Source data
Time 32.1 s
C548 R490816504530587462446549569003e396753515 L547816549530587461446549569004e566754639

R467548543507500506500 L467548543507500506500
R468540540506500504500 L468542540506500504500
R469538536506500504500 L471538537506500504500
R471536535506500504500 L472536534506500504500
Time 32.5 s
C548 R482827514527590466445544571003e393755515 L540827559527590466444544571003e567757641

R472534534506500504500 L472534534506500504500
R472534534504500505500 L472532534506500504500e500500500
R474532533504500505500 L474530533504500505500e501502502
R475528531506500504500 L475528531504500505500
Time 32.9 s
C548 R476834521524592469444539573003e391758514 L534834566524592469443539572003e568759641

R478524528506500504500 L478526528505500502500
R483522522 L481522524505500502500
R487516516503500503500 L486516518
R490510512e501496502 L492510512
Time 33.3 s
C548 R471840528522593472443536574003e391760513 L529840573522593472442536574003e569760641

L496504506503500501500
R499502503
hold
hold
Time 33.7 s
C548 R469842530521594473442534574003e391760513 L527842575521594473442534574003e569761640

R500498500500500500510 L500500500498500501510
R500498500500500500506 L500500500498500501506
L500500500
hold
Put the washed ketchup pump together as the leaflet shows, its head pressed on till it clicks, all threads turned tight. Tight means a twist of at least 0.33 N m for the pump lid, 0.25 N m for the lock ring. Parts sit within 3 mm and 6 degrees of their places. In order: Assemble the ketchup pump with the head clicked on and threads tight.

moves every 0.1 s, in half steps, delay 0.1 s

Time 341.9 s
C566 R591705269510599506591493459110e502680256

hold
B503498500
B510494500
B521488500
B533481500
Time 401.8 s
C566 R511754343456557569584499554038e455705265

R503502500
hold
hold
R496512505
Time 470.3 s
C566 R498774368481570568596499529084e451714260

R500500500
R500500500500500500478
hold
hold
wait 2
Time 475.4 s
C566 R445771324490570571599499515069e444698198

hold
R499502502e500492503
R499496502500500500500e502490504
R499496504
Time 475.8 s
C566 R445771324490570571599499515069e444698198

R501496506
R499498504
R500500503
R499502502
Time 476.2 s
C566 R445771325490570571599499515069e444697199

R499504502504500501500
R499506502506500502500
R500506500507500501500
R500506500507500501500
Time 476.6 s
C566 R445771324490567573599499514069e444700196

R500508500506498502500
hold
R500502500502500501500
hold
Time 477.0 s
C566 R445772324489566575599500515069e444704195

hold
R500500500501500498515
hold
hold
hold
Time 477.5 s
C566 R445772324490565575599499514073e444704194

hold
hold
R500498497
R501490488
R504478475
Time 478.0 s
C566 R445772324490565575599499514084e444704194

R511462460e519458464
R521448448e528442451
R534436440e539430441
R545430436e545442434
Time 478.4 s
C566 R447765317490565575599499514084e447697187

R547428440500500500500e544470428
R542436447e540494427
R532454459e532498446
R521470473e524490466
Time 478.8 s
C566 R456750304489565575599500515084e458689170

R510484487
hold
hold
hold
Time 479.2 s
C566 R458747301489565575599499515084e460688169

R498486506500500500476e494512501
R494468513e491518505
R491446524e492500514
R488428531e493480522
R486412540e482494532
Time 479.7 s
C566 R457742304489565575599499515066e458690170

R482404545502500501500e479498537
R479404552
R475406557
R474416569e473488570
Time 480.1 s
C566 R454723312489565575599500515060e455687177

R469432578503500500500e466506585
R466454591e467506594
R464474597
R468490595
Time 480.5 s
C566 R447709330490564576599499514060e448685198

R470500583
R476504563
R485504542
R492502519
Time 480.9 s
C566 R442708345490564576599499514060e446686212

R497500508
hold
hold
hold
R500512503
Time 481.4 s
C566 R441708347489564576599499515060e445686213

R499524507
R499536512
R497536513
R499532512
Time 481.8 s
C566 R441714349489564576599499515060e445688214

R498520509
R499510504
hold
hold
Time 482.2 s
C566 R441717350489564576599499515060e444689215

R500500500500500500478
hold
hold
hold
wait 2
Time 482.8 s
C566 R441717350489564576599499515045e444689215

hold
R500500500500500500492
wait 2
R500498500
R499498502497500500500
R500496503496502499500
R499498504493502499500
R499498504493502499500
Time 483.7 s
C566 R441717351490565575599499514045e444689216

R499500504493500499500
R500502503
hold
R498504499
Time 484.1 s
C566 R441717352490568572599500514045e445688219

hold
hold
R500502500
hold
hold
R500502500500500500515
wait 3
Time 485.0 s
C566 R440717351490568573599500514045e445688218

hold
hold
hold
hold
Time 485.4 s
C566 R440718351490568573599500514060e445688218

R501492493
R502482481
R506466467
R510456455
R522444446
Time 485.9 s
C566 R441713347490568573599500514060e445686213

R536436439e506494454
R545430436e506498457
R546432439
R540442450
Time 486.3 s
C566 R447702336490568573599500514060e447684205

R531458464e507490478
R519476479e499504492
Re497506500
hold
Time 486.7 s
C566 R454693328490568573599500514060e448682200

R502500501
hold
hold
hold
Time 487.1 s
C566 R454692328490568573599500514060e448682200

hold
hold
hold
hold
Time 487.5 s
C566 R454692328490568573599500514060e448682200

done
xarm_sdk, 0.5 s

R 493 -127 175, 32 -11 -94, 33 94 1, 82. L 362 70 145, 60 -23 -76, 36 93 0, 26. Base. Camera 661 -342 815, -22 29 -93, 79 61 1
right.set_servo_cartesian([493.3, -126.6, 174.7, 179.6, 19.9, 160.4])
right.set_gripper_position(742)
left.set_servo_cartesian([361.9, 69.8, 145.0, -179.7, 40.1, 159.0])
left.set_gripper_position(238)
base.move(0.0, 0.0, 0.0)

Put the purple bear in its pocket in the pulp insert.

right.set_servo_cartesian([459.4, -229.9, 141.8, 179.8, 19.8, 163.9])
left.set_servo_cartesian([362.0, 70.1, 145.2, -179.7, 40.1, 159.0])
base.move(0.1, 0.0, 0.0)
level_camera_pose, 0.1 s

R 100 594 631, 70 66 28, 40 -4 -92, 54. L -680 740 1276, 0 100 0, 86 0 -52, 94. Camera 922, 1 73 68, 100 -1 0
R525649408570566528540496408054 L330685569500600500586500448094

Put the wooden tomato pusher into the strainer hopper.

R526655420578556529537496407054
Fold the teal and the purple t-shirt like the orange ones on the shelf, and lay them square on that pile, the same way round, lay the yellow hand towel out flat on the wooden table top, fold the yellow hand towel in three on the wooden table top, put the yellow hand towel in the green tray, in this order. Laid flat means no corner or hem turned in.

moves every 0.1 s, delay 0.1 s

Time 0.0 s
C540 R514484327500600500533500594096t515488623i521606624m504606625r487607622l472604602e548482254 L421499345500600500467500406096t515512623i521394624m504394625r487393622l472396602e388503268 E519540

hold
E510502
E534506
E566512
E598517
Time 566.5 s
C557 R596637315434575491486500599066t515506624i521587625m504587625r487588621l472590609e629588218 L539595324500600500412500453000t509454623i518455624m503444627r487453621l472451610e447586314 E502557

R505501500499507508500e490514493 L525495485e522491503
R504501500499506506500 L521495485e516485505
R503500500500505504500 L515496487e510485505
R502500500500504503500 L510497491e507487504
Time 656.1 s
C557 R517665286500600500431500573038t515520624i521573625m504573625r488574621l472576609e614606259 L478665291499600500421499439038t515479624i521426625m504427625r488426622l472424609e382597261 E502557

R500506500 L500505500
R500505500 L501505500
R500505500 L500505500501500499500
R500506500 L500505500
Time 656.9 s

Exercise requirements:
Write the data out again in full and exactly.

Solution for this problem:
Time 32.1 s
C548 R490816504530587462446549569003e396753515 L547816549530587461446549569004e566754639

R467548543507500506500 L467548543507500506500
R468540540506500504500 L468542540506500504500
R469538536506500504500 L471538537506500504500
R471536535506500504500 L472536534506500504500
Time 32.5 s
C548 R482827514527590466445544571003e393755515 L540827559527590466444544571003e567757641

R472534534506500504500 L472534534506500504500
R472534534504500505500 L472532534506500504500e500500500
R474532533504500505500 L474530533504500505500e501502502
R475528531506500504500 L475528531504500505500
Time 32.9 s
C548 R476834521524592469444539573003e391758514 L534834566524592469443539572003e568759641

R478524528506500504500 L478526528505500502500
R483522522 L481522524505500502500
R487516516503500503500 L486516518
R490510512e501496502 L492510512
Time 33.3 s
C548 R471840528522593472443536574003e391760513 L529840573522593472442536574003e569760641

L496504506503500501500
R499502503
hold
hold
Time 33.7 s
C548 R469842530521594473442534574003e391760513 L527842575521594473442534574003e569761640

R500498500500500500510 L500500500498500501510
R500498500500500500506 L500500500498500501506
L500500500
hold
Put the washed ketchup pump together as the leaflet shows, its head pressed on till it clicks, all threads turned tight. Tight means a twist of at least 0.33 N m for the pump lid, 0.25 N m for the lock ring. Parts sit within 3 mm and 6 degrees of their places. In order: Assemble the ketchup pump with the head clicked on and threads tight.

moves every 0.1 s, in half steps, delay 0.1 s

Time 341.9 s
C566 R591705269510599506591493459110e502680256

hold
B503498500
B510494500
B521488500
B533481500
Time 401.8 s
C566 R511754343456557569584499554038e455705265

R503502500
hold
hold
R496512505
Time 470.3 s
C566 R498774368481570568596499529084e451714260

R500500500
R500500500500500500478
hold
hold
wait 2
Time 475.4 s
C566 R445771324490570571599499515069e444698198

hold
R499502502e500492503
R499496502500500500500e502490504
R499496504
Time 475.8 s
C566 R445771324490570571599499515069e444698198

R501496506
R499498504
R500500503
R499502502
Time 476.2 s
C566 R445771325490570571599499515069e444697199

R499504502504500501500
R499506502506500502500
R500506500507500501500
R500506500507500501500
Time 476.6 s
C566 R445771324490567573599499514069e444700196

R500508500506498502500
hold
R500502500502500501500
hold
Time 477.0 s
C566 R445772324489566575599500515069e444704195

hold
R500500500501500498515
hold
hold
hold
Time 477.5 s
C566 R445772324490565575599499514073e444704194

hold
hold
R500498497
R501490488
R504478475
Time 478.0 s
C566 R445772324490565575599499514084e444704194

R511462460e519458464
R521448448e528442451
R534436440e539430441
R545430436e545442434
Time 478.4 s
C566 R447765317490565575599499514084e447697187

R547428440500500500500e544470428
R542436447e540494427
R532454459e532498446
R521470473e524490466
Time 478.8 s
C566 R456750304489565575599500515084e458689170

R510484487
hold
hold
hold
Time 479.2 s
C566 R458747301489565575599499515084e460688169

R498486506500500500476e494512501
R494468513e491518505
R491446524e492500514
R488428531e493480522
R486412540e482494532
Time 479.7 s
C566 R457742304489565575599499515066e458690170

R482404545502500501500e479498537
R479404552
R475406557
R474416569e473488570
Time 480.1 s
C566 R454723312489565575599500515060e455687177

R469432578503500500500e466506585
R466454591e467506594
R464474597
R468490595
Time 480.5 s
C566 R447709330490564576599499514060e448685198

R470500583
R476504563
R485504542
R492502519
Time 480.9 s
C566 R442708345490564576599499514060e446686212

R497500508
hold
hold
hold
R500512503
Time 481.4 s
C566 R441708347489564576599499515060e445686213

R499524507
R499536512
R497536513
R499532512
Time 481.8 s
C566 R441714349489564576599499515060e445688214

R498520509
R499510504
hold
hold
Time 482.2 s
C566 R441717350489564576599499515060e444689215

R500500500500500500478
hold
hold
hold
wait 2
Time 482.8 s
C566 R441717350489564576599499515045e444689215

hold
R500500500500500500492
wait 2
R500498500
R499498502497500500500
R500496503496502499500
R499498504493502499500
R499498504493502499500
Time 483.7 s
C566 R441717351490565575599499514045e444689216

R499500504493500499500
R500502503
hold
R498504499
Time 484.1 s
C566 R441717352490568572599500514045e445688219

hold
hold
R500502500
hold
hold
R500502500500500500515
wait 3
Time 485.0 s
C566 R440717351490568573599500514045e445688218

hold
hold
hold
hold
Time 485.4 s
C566 R440718351490568573599500514060e445688218

R501492493
R502482481
R506466467
R510456455
R522444446
Time 485.9 s
C566 R441713347490568573599500514060e445686213

R536436439e506494454
R545430436e506498457
R546432439
R540442450
Time 486.3 s
C566 R447702336490568573599500514060e447684205

R531458464e507490478
R519476479e499504492
Re497506500
hold
Time 486.7 s
C566 R454693328490568573599500514060e448682200

R502500501
hold
hold
hold
Time 487.1 s
C566 R454692328490568573599500514060e448682200

hold
hold
hold
hold
Time 487.5 s
C566 R454692328490568573599500514060e448682200

done
xarm_sdk, 0.5 s

R 493 -127 175, 32 -11 -94, 33 94 1, 82. L 362 70 145, 60 -23 -76, 36 93 0, 26. Base. Camera 661 -342 815, -22 29 -93, 79 61 1
right.set_servo_cartesian([493.3, -126.6, 174.7, 179.6, 19.9, 160.4])
right.set_gripper_position(742)
left.set_servo_cartesian([361.9, 69.8, 145.0, -179.7, 40.1, 159.0])
left.set_gripper_position(238)
base.move(0.0, 0.0, 0.0)

Put the purple bear in its pocket in the pulp insert.

right.set_servo_cartesian([459.4, -229.9, 141.8, 179.8, 19.8, 163.9])
left.set_servo_cartesian([362.0, 70.1, 145.2, -179.7, 40.1, 159.0])
base.move(0.1, 0.0, 0.0)
level_camera_pose, 0.1 s

R 100 594 631, 70 66 28, 40 -4 -92, 54. L -680 740 1276, 0 100 0, 86 0 -52, 94. Camera 922, 1 73 68, 100 -1 0
R525649408570566528540496408054 L330685569500600500586500448094

Put the wooden tomato pusher into the strainer hopper.

R526655420578556529537496407054
Fold the teal and the purple t-shirt like the orange ones on the shelf, and lay them square on that pile, the same way round, lay the yellow hand towel out flat on the wooden table top, fold the yellow hand towel in three on the wooden table top, put the yellow hand towel in the green tray, in this order. Laid flat means no corner or hem turned in.

moves every 0.1 s, delay 0.1 s

Time 0.0 s
C540 R514484327500600500533500594096t515488623i521606624m504606625r487607622l472604602e548482254 L421499345500600500467500406096t515512623i521394624m504394625r487393622l472396602e388503268 E519540

hold
E510502
E534506
E566512
E598517
Time 566.5 s
C557 R596637315434575491486500599066t515506624i521587625m504587625r487588621l472590609e629588218 L539595324500600500412500453000t509454623i518455624m503444627r487453621l472451610e447586314 E502557

R505501500499507508500e490514493 L525495485e522491503
R504501500499506506500 L521495485e516485505
R503500500500505504500 L515496487e510485505
R502500500500504503500 L510497491e507487504
Time 656.1 s
C557 R517665286500600500431500573038t515520624i521573625m504573625r488574621l472576609e614606259 L478665291499600500421499439038t515479624i521426625m504427625r488426622l472424609e382597261 E502557

R500506500 L500505500
R500505500 L501505500
R500505500 L500505500501500499500
R500506500 L500505500
Time 656.9 s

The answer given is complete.